BREAKING: AG Sessions to Testify in Open Hearing Before the Senate’s Intelligence Committee

Sen. Jeff Sessions during a Fox News interview (Photo: Screenshot)

U.S. Attorney General Jeff Sessions (R) will testify before the Senate Intelligence Committee on Tuesday, marking his first Congressional testimony since his confirmation in February. Sessions’ testimony follows the appearance of former FBI Director James Comey before the same committee, and some senators will likely grill their former Alabama colleague regarding alleged contacts with Russian officials during the 2016 presidential election.

The hearing is scheduled for 1:30 p.m. CST.

In early March, Sessions recused himself from current or future investigations regarding the Trump campaign. “I think I should not be involved in an investigation of a campaign I had a role in,” he said.

Sessions has repeatedly denied allegations of improper contact with Russians. “I never had a meeting with Russian operatives or Russian intermediaries during the campaign,” he said.

As Yellowhammer reported in March then-Senator Sessions did meet with Russian Ambassador Sergey Kislyak while the campaign was going on, but he maintains those meetings were part of his duties as a U.S. Senator on the Armed Services committee, and had nothing to do with his campaign. His first exchange with Kislyak was following a speech to foreign ambassadors at the Heritage Foundation and the second was when Kislyak and about twenty other ambassadors visited Sessions’ office. Nevertheless, Democrats claim these meetings contradict Sessions’ testimony in his confirmation hearings, while Sessions adamantly states that he was fully honest during the course of his confirmation hearings, pointing out that his discussions with Kislyak were not related to campaign activities.

Sessions spokesperson Sarah Flores told the Washington Post that there is a difference between campaign and normal senatorial activity. “He was asked during the hearing about communications between Russia and the Trump campaign — not about meetings he took as a senator and a member of the Armed Services Committee,” She said.
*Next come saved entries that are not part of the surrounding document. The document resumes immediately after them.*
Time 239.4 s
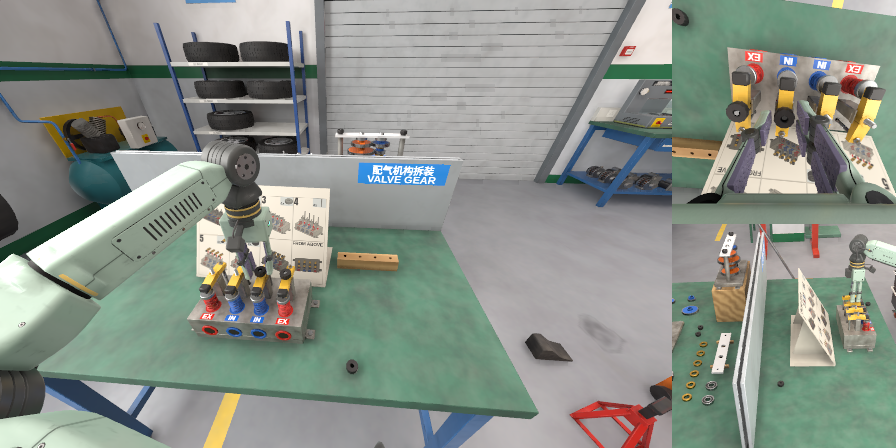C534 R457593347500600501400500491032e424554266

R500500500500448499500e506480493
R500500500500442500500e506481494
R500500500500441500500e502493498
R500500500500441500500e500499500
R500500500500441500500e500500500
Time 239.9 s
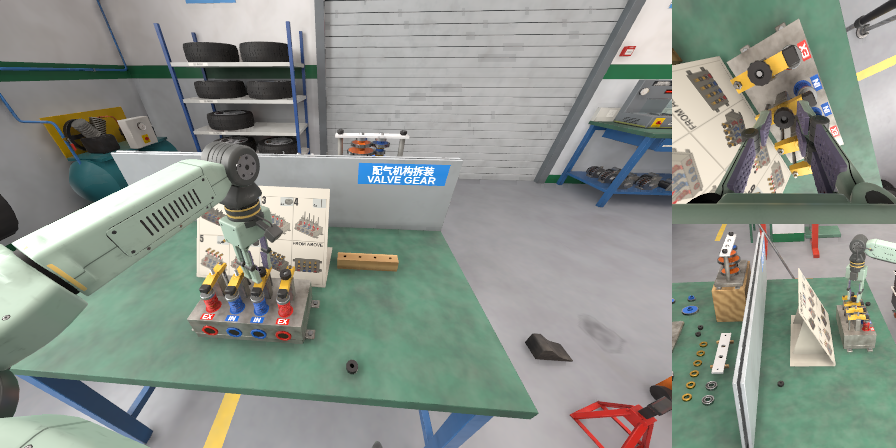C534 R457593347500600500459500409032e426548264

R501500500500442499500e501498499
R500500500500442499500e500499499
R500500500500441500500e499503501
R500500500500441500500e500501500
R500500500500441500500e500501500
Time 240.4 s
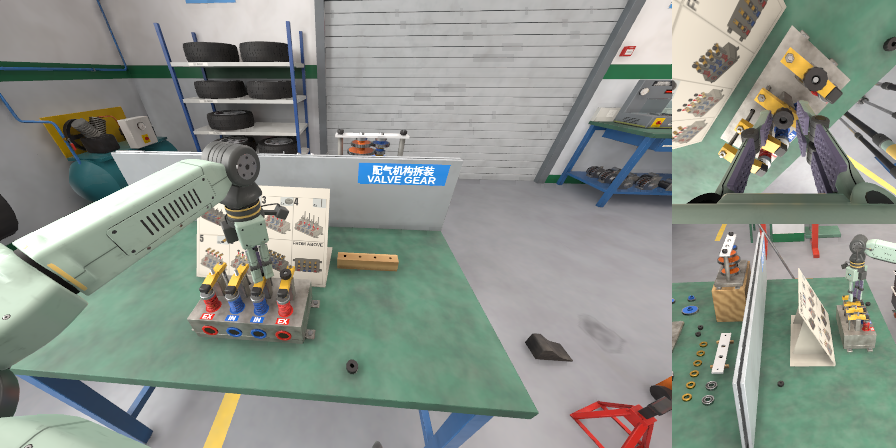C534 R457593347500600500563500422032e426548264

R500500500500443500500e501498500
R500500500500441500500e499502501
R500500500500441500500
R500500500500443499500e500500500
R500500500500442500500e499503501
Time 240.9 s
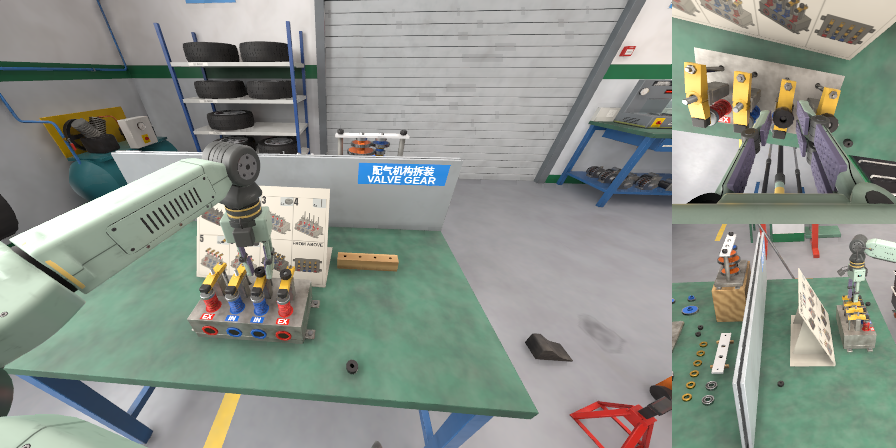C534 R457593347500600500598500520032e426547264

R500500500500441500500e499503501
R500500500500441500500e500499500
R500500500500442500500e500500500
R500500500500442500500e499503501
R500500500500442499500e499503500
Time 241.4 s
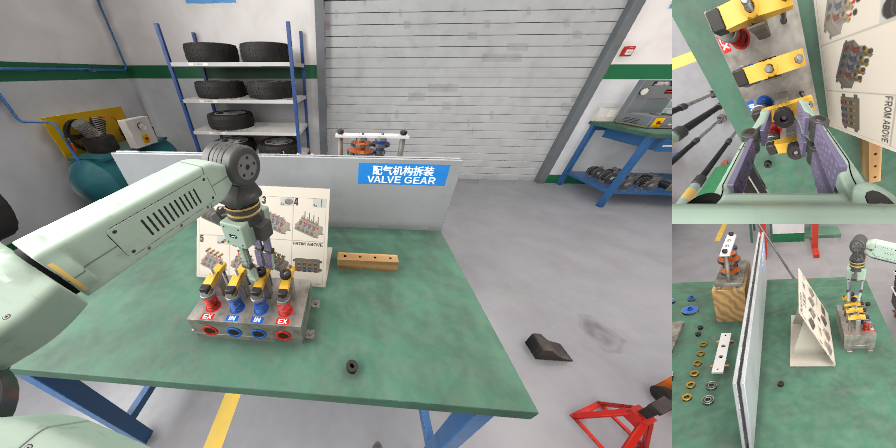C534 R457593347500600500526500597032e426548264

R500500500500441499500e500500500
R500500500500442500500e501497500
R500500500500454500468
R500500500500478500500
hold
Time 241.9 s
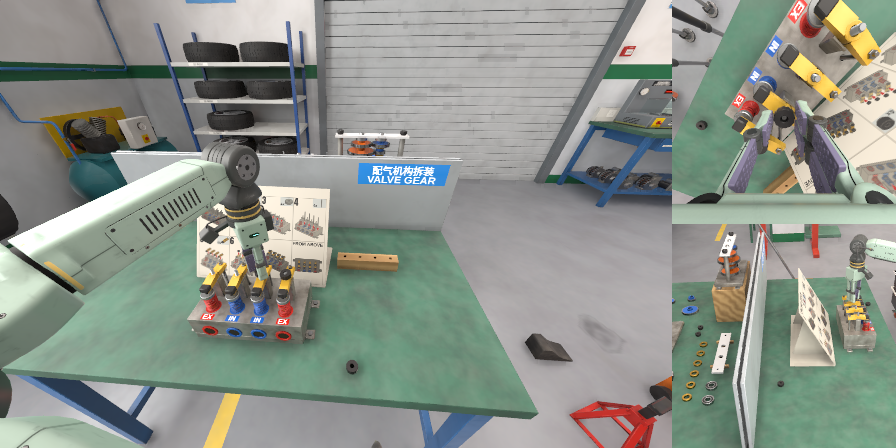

The Attorney General backed up his original assertion again during a March appearance on NBC’s Meet The Press. “I have not met with any Russians at any time to discuss any political campaign and those remarks are unbelievable to me and are false,” he said. “And I don’t have anything else to say about that.”

Ultimately, Sessions amended his original testimony regarding an answer he gave on the issue to Sen. Al Franken (D-Minn.). “I did not mention communications I had had with the Russian ambassador over the years because the question did not ask about them,” Sessions wrote.